Los que se fueron en 2011

Los que se fueron en 2011



No están todos ni son los mejores. Son apenas algunas de las personas del arte y la cultura que partieron en este año. Su presencia en estas páginas pretende testimoniar el homenaje que ya les tributamos en su momento (con fragmentos de textos ya publicados), enmendar la eventual indiferencia de las que fueron víctimas (con textos inéditos) y, desde luego, dar cuenta, aunque someramente, de sus vidas y obras.

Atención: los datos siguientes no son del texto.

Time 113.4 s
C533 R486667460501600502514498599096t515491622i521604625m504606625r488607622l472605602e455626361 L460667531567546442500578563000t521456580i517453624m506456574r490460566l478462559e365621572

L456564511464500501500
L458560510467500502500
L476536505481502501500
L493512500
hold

Los ojos que hipnotizaron y conquistaron al mundo

Elizabeth Taylor (1932–2011)

Sólo figuras como las de Audrey Hepburn, Katherine Hepburn, Marilyn Monroe, Ingrid Bergman, Greta Garbo o Grace Kelly, pueden equipararse a la de Elizabeth Taylor. Su belleza, su presencia en la pantalla, su tormentoso estilo de vida y su genuino talento actoral, han forjado una carrera de auténticas proporciones legendarias. Más allá de que su particularísimo color de ojos, se haya hecho mundialmente famoso, lo que hizo de la Taylor una actriz inolvidable no son cuestiones relacionadas con lo meramente cromático. Su belleza y elegancia rayó en algo mucho más profundo que las convenciones culturales y la genética. La magia de Liz Taylor estuvo en la conexión que mantuvo con el espíritu dramático, con la capacidad humana para ser uno y muchos a la vez, con su talento para ser una legión de personajes inolvidables.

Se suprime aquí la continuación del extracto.